My mother, too, speaks of the jinn that haunts her. Sorcery is alive and real across cultures in the world but that’s the most undeniable part of the events. Mothers kill children, we know this. In the great story of Medea, the play by Euripides, the titular character is often depicted as a priestess of the goddess Hecate, and a sorceress that kills her children. There are many interpretations of why — was it protection or jealousy? I know my theories about my own mother, but some days I still question myself. On an alternative read, is there more compassion to be found here? I don’t know, but thousands of years of human civilization has still not brought us these grave answers to our human condition. We are still wandering/wondering into the moonlight, trying to interpret our own actions. We may never know why Coly/ Kabou took her daughter’s life. Like Medea, was she punishing her husband; or, also like Medea, was she protecting her daughter from a life of lovelessness? Or is an act of total hatred, masterminded by her jealous aunts? I don’t think so… I think having a monstrous mother has taught me a lot about humans.

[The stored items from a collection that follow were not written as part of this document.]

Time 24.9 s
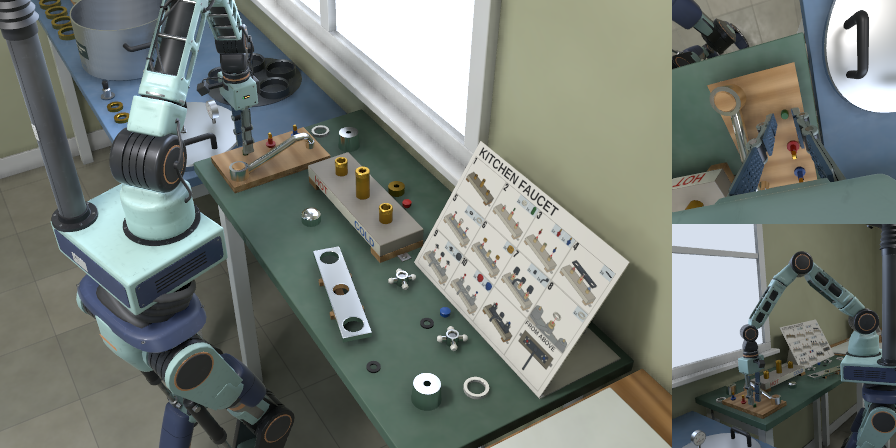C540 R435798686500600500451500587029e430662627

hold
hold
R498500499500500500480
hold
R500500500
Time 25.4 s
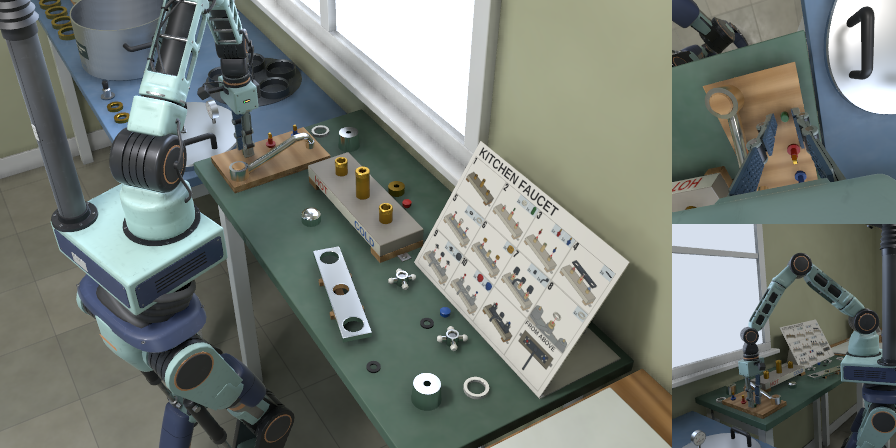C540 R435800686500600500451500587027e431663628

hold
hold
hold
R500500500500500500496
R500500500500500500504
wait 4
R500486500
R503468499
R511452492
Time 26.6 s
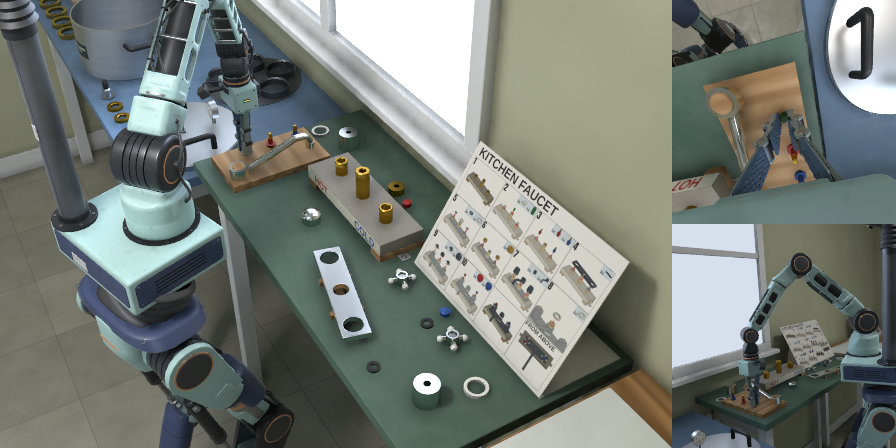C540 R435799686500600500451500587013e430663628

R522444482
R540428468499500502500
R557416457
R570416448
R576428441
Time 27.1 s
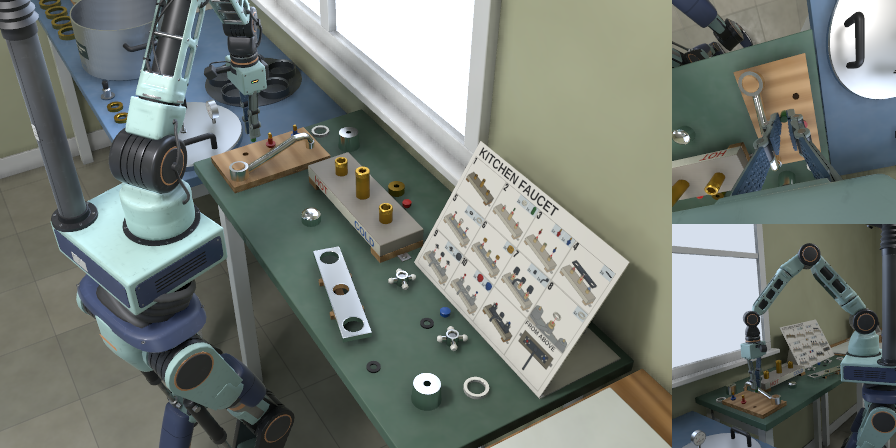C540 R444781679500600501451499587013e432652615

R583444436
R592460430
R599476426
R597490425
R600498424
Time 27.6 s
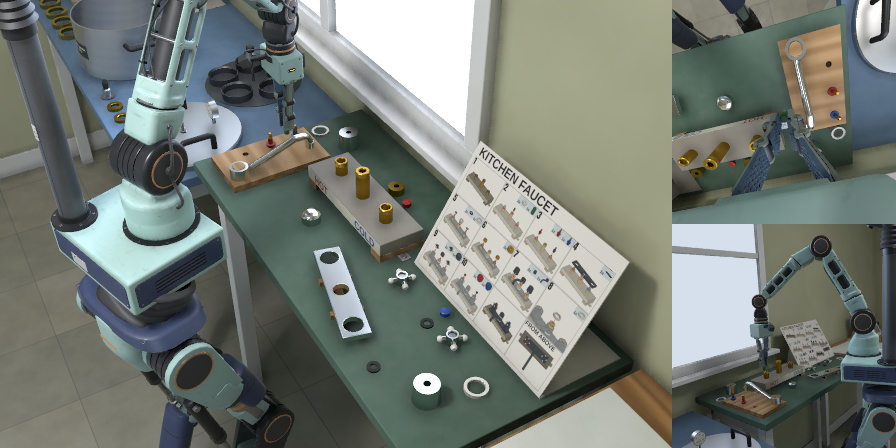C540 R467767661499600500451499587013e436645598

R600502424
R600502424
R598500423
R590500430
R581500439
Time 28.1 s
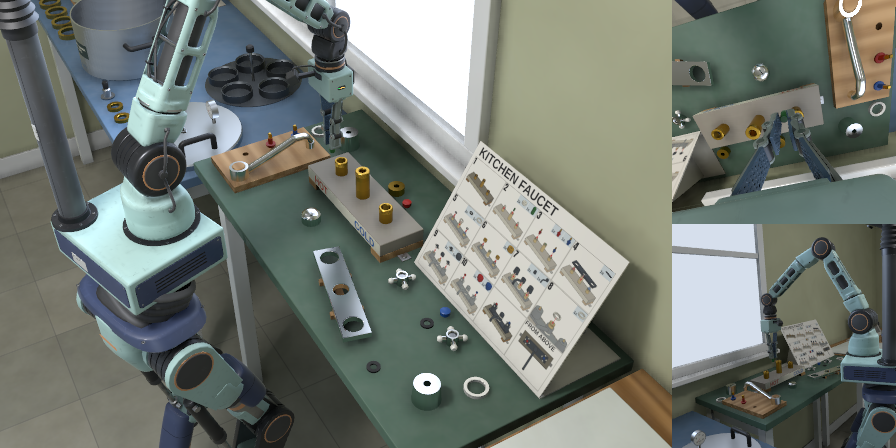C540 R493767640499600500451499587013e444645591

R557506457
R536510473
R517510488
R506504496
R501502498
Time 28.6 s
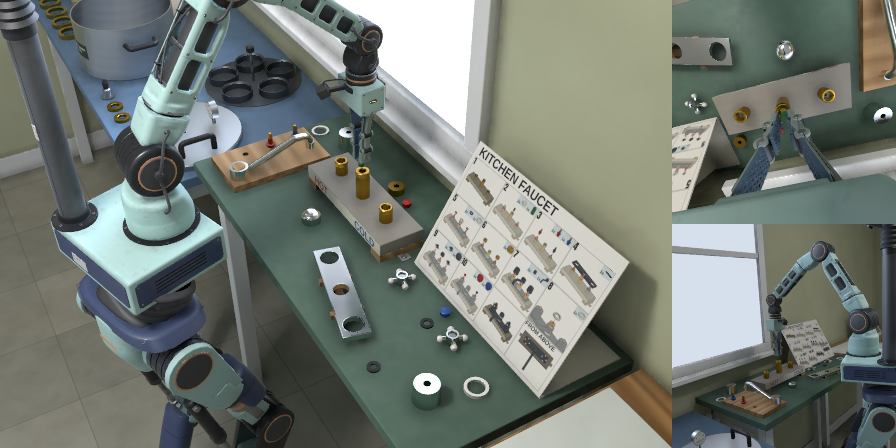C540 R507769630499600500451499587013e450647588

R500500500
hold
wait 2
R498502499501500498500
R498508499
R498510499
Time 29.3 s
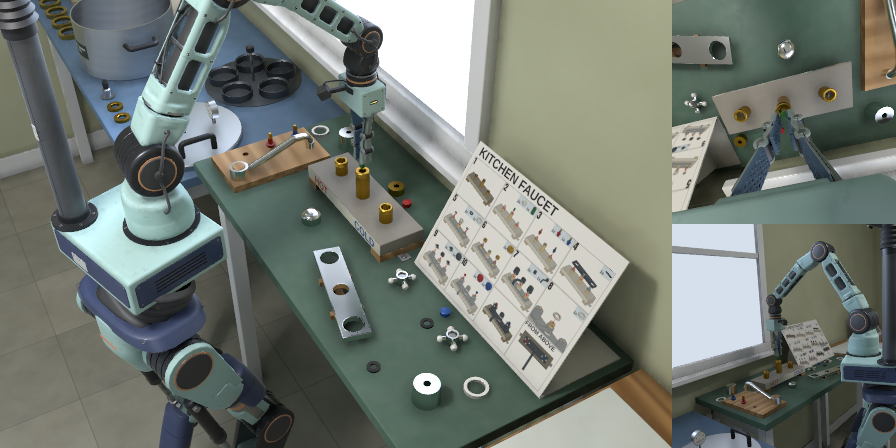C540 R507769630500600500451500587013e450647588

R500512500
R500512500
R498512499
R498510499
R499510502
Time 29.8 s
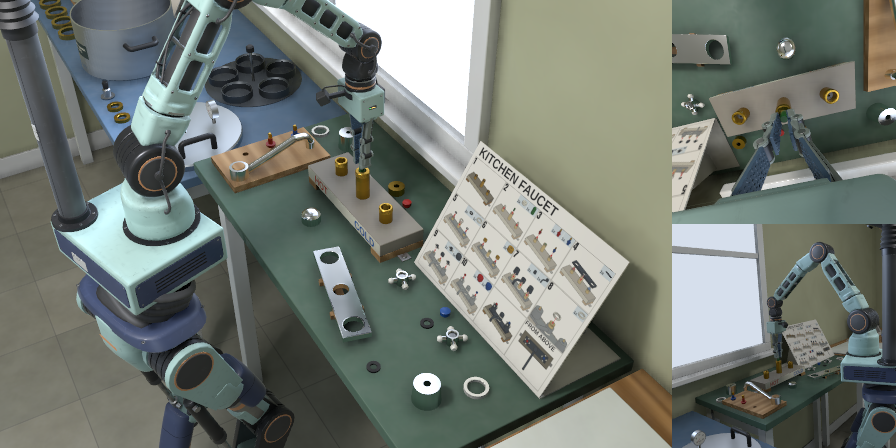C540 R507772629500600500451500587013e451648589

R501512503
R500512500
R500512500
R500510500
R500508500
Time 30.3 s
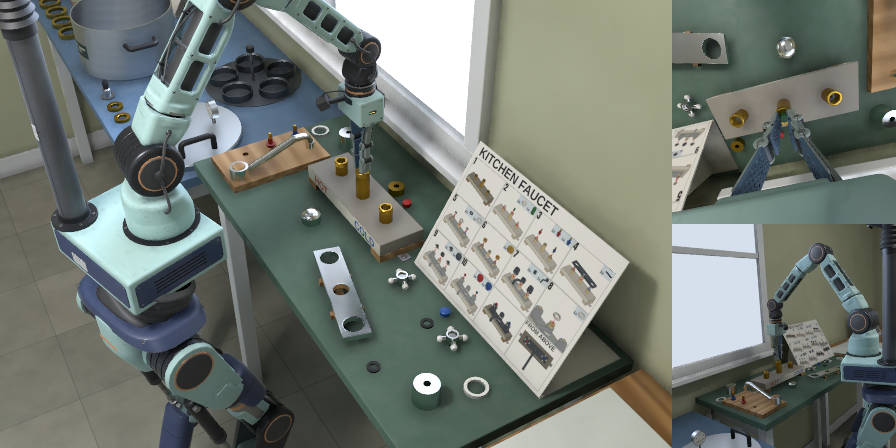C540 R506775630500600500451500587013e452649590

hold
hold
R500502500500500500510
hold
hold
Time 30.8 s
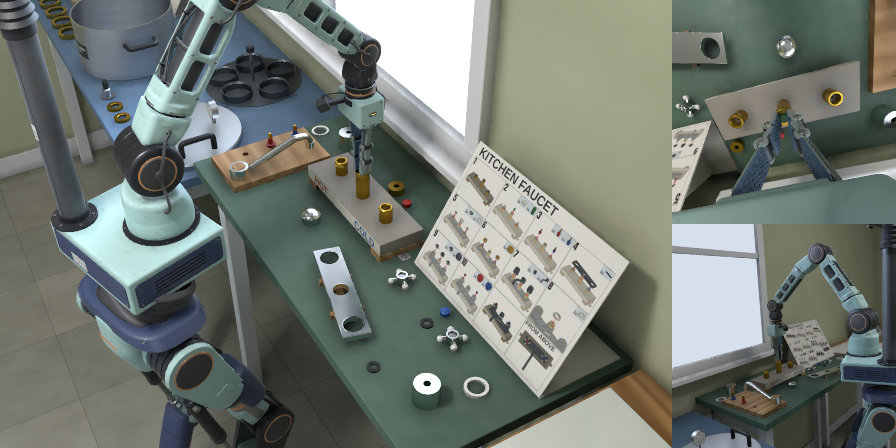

The wildest part is she still laughs. She still feels. I know there are moments I have seen her heart break under the concurrent pressures of the world. It’s important for me to remember that as I continue with my life, forever out of breath for the longing I feel for a different kind of life, and a different kind of mother. But when it hurts I remember her humanity. I remember her desires and her dreams and her wants… and I remember her disappointment. I remember she tried as hard as she thought she could. And I remember I can forgive her. I remember that I get the mighty choice to live differently.